Precisely how the average will be ratcheted up remains to be seen. The majors will have to offer at least a few token deeply discounted seats to keep the most price-sensitive shoppers from abandoning them in droves. Therefore, the mid-priced coach fares are left as the most likely candidates to be raised.

While no one prefers paying more to paying less, buyers of lower-priced tickets should find some consolation in the knowledge that slightly higher fares are both fair and rational.

Elite status

The lower first-class fares will also make first class a viable option for more travelers. And as more consumers purchase newly affordable first-class tickets, fewer first-class seats will be available for frequent flyer program participants, either as mileage upgrades or as complimentary upgrades for elite program members.

It’s difficult to predict just how acute this problem will become. But it could seriously undermine the most important aspect of the airlines’ most effective marketing programs: the loyalty effect of mileage programs on the airlines’ most profitable customers.

In a worst-case scenario, if the airlines are unable to find ways of adding back value to elite membership, the lure of attaining elite status would be seriously diluted, leaving the airlines’ very best customers to choose a carrier on a trip-by-trip basis rather than on the basis of long-term loyalty currently engendered by the promise of elite perks.

Airline survival

Lastly, fare reform will affect the airline industry as a whole.

In the short term, analysts expect the new pricing to result in a net decrease in revenue and profits for the largest airlines.

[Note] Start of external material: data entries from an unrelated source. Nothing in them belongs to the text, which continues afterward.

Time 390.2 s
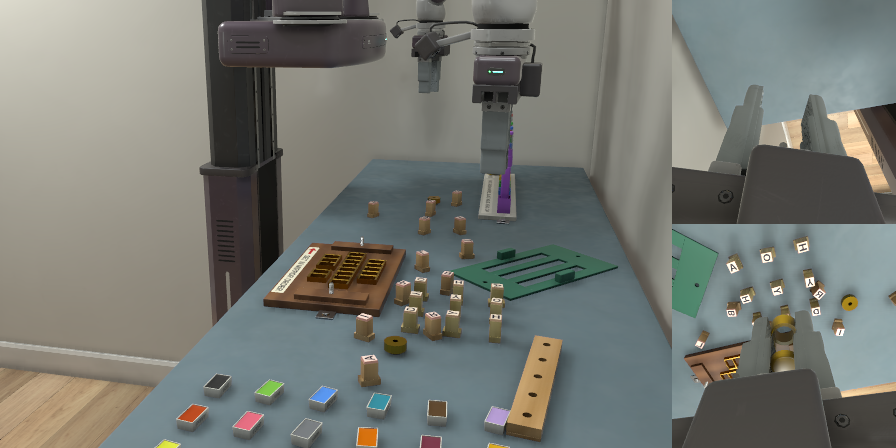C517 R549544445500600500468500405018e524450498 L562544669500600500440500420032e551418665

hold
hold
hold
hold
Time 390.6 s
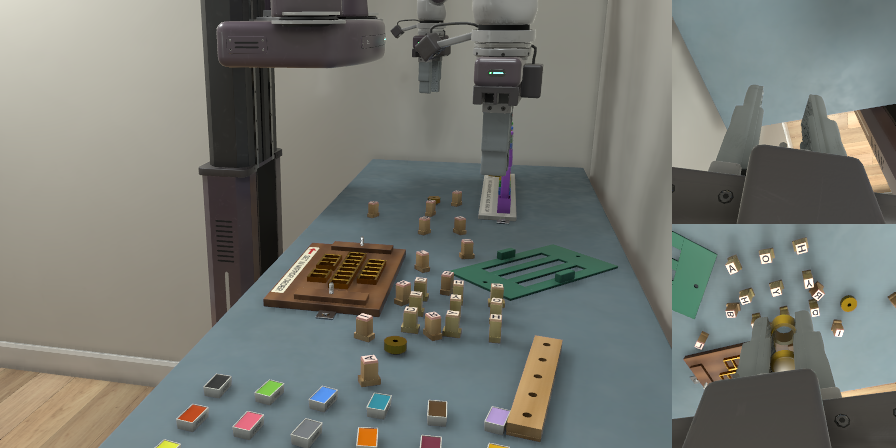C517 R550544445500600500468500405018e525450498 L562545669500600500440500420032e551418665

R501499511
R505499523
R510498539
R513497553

That’s bad news for US Airways, United, and other carriers with questionable survival prospects. In fact, it has been suggested—plausibly, I think—that part of Delta’s agenda is to push one or more carriers into insolvency, thereby reducing capacity and allowing the surviving airlines to raise prices.

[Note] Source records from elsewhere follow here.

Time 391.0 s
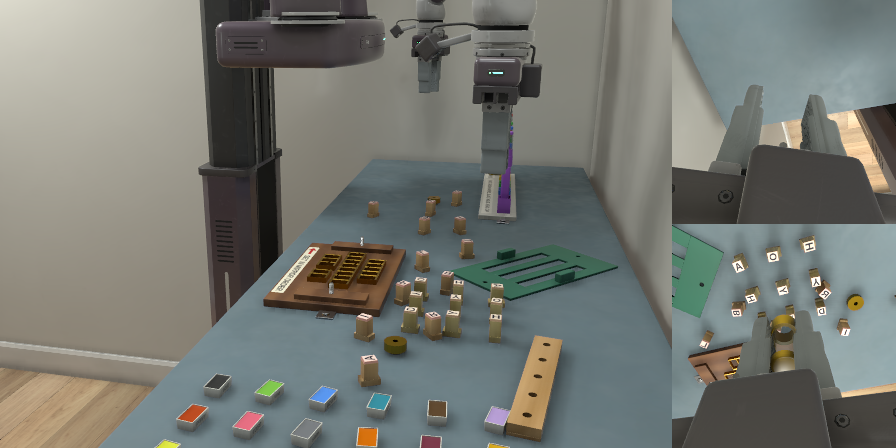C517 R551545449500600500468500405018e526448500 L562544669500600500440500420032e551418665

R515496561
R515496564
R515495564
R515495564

In the long run, if the legacy carriers are successful at reducing their operating costs and can match the low-fare carriers’ prices and still turn a profit, then they will not only insure their own survival, but they will slow the growth of the discounters.

My own hope is that the industry can regain its equilibrium on the pricing front and turn its attention to competing for travelers’ business on the basis of service and comfort. Delta’s move, which I applaud, is a step in that direction.